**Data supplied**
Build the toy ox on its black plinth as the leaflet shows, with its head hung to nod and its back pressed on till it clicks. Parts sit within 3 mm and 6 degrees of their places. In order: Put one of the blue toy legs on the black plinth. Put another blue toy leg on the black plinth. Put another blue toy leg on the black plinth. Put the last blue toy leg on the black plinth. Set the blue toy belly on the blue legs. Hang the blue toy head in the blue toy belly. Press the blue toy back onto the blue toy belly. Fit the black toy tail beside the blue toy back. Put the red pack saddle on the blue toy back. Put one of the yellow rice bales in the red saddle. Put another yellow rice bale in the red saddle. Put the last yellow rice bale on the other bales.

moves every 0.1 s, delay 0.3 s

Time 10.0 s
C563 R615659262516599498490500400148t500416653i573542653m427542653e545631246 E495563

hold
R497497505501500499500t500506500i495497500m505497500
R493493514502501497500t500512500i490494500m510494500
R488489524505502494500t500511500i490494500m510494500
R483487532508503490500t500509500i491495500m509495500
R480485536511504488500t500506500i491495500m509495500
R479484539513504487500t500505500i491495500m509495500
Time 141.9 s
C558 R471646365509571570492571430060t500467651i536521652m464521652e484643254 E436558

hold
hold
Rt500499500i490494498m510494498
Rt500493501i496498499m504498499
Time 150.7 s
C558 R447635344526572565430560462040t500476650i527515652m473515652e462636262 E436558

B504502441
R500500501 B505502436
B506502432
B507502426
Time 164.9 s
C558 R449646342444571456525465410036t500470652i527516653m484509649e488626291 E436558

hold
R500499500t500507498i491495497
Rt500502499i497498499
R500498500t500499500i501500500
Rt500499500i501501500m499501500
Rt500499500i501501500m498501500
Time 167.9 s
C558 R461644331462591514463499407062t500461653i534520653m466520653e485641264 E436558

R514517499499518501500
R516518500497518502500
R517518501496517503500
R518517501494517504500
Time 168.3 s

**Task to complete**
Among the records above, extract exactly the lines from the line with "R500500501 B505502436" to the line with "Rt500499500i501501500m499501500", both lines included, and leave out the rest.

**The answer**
R500500501 B505502436
B506502432
B507502426
Time 164.9 s
C558 R449646342444571456525465410036t500470652i527516653m484509649e488626291 E436558

hold
R500499500t500507498i491495497
Rt500502499i497498499
R500498500t500499500i501500500
Rt500499500i501501500m499501500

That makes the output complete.